Clubhouse is literally just software that artificially limited things to be popular by: 1. Limited users 2. Limited to iPhones. 3. Having no history or recording of conversations.

satvikpendem|2 years ago

I saw the $100 million series B for Pinecone and thought something similar, since vector databases are becoming more easily commodified, with Postgres already getting pgvector and pgANN.

rchaud|2 years ago

That's $4b in Twitter stock though. What would that even have been worth now, assuming they remained public?

sosodev|2 years ago

The owners would have gotten a nice exit. The employees would have probably ended up laid off anyway, right?

edit: actually looking at some posted salaries it seems some employees were given quite a lot of equity

gkoberger|2 years ago

At that time, I don't think so. It was an incredibly small team back then, and the CEO of Twitter at the time was Jack. It likely would have remained (somewhat) independent, at least in the short term, similar to Vine and Instagram. And given equity, I assume almost all employees would have become millionaires.

dylan604|2 years ago

Definitely under the new management team

rvz|2 years ago

There was no chance that Twitter (who already had periscope) would accept a $4B+ deal to buy Clubhouse.

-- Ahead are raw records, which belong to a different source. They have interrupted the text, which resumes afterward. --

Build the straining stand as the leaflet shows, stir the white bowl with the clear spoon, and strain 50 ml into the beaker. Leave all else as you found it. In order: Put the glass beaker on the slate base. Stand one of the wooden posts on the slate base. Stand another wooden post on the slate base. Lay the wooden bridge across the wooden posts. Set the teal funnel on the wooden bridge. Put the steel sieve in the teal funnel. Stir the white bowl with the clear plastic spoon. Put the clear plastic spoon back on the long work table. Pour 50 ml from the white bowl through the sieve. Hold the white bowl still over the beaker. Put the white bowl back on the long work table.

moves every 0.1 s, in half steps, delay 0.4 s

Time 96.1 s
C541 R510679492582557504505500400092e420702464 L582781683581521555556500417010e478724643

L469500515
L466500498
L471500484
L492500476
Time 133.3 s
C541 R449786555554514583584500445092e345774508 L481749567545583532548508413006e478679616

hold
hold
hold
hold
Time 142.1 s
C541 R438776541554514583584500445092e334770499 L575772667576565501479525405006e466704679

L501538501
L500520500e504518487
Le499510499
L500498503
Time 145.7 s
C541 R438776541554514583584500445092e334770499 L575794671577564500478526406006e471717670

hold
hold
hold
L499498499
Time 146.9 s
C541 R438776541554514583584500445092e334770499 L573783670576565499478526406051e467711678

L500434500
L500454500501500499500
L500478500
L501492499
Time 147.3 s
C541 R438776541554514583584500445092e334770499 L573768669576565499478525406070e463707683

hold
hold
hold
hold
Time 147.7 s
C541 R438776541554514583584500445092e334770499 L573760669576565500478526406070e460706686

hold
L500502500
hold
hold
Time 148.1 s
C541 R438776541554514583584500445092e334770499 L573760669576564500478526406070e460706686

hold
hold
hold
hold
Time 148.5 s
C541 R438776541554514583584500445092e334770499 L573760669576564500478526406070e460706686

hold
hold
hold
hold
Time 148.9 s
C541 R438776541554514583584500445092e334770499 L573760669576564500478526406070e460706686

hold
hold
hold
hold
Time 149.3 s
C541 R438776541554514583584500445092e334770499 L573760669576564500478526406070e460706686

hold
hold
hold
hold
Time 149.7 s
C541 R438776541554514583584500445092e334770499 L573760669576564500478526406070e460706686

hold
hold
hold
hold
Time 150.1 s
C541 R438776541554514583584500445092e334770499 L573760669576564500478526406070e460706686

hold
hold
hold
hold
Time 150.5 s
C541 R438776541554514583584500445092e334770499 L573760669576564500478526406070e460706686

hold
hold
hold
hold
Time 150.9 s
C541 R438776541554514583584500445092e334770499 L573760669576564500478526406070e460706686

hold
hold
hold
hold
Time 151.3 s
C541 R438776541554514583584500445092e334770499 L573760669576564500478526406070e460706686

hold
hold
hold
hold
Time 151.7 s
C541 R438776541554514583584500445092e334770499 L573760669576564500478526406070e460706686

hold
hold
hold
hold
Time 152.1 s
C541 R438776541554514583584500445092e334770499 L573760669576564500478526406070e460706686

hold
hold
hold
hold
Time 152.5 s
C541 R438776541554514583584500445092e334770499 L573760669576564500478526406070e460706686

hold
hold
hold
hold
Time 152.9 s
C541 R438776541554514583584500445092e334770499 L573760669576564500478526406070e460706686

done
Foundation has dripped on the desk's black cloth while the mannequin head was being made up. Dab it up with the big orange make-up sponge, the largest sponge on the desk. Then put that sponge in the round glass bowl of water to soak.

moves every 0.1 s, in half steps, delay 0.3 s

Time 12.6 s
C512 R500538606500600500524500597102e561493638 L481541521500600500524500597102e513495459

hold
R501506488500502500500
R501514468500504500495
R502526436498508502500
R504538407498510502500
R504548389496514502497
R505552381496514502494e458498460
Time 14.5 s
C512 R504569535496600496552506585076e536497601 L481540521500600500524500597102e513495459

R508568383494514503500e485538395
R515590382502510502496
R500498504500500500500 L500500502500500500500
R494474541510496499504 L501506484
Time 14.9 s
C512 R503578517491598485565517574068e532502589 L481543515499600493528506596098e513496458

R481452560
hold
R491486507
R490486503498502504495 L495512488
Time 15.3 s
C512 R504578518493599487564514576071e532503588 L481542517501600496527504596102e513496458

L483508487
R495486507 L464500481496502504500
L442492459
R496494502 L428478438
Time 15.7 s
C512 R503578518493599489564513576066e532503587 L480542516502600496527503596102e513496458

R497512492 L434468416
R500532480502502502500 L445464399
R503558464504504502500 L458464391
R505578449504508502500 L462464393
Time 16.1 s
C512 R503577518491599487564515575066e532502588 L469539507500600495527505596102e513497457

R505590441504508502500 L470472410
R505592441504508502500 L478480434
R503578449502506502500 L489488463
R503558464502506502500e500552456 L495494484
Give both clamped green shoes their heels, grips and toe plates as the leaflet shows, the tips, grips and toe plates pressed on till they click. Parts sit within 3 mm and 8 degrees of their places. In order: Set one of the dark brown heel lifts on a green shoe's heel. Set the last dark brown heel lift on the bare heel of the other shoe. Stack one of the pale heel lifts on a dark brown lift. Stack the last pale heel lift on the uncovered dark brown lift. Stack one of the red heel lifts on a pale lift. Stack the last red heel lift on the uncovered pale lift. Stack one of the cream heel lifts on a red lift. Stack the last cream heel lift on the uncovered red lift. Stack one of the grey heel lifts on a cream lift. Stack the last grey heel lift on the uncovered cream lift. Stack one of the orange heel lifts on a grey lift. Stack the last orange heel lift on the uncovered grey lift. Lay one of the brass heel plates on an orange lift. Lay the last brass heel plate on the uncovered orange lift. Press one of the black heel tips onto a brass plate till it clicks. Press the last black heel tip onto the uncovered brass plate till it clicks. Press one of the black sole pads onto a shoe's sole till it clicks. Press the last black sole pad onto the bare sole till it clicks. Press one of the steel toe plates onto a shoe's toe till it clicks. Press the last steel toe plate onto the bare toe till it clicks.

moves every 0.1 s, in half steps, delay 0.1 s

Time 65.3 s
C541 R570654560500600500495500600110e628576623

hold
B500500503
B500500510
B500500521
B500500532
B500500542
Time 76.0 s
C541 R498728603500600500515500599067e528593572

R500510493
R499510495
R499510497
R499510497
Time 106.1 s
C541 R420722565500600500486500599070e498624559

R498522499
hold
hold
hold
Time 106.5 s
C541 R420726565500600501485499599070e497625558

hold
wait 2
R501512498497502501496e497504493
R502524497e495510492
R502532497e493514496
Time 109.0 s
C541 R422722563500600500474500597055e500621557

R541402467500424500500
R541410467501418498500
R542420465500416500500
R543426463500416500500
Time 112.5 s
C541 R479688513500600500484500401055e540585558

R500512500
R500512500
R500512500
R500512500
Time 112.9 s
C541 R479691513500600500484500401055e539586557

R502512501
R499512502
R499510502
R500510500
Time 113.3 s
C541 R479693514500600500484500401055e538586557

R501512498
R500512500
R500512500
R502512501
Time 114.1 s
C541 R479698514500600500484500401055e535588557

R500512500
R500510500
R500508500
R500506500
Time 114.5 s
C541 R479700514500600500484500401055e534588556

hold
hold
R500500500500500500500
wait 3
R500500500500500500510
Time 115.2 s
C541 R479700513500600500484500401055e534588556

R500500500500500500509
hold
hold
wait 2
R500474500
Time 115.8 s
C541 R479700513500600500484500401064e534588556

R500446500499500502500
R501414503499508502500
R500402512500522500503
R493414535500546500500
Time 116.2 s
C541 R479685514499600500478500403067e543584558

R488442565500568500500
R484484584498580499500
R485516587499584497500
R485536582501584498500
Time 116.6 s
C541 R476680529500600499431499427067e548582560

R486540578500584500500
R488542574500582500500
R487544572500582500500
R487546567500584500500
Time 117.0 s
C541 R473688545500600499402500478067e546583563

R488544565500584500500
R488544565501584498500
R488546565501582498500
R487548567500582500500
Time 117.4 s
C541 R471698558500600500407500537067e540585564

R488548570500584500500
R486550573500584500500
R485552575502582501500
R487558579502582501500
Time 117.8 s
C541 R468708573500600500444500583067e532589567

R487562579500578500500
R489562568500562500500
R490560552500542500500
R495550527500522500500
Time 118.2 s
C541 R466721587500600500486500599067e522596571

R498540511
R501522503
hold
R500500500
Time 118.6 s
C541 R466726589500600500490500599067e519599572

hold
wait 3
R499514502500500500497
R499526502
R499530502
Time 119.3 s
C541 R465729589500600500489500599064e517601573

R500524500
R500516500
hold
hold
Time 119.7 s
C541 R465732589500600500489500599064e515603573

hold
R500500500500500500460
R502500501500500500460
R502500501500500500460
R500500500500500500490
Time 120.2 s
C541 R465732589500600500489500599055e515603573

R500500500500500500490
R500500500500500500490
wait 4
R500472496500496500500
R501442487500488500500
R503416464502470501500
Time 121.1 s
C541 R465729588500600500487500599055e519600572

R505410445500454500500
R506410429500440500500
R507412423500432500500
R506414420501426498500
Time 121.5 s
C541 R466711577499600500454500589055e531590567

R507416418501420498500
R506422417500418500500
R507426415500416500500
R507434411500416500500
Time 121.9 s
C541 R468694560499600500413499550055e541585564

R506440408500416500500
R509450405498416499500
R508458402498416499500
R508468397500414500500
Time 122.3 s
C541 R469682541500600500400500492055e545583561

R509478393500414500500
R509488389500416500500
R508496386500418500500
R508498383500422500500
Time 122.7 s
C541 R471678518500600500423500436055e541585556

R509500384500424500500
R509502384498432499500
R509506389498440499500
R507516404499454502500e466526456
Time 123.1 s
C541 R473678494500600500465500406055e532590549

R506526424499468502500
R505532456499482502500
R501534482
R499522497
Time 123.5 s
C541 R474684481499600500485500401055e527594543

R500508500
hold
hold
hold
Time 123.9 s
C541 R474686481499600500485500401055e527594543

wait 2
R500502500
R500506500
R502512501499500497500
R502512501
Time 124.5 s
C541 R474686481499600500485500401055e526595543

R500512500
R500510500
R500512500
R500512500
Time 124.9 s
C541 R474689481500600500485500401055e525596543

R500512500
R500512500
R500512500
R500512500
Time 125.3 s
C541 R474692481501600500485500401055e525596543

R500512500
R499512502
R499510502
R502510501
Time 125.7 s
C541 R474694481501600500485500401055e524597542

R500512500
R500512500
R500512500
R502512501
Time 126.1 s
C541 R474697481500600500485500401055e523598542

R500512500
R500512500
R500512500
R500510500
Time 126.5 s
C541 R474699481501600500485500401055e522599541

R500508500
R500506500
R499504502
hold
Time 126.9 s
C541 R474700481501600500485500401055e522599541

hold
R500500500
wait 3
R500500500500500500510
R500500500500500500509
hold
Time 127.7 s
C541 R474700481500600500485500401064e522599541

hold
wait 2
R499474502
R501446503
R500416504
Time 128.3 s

In fact, it was very predictable as I said here before the acquisition talks that Twitter would push on with using Spaces instead of buying Clubhouse. [0]

The hard truth was that Clubhouse launched too slowly and even Twitter Spaces launched faster than Clubhouse to release their Android app. [1]

The invite system, slow release of the Android app caused them to lose steam to Twitter and Discord during the social audio race of 2021 at the time. [2]

[0] https://news.ycombinator.com/item?id=26044382

[1] https://news.ycombinator.com/item?id=26705535

[2] https://news.ycombinator.com/item?id=26659374

Prbeek|2 years ago

Who launches an IOS first app in 2023? You are telling android users that they are not important

nemo44x|2 years ago

Never say no to your first billion. It's the hardest billion to make.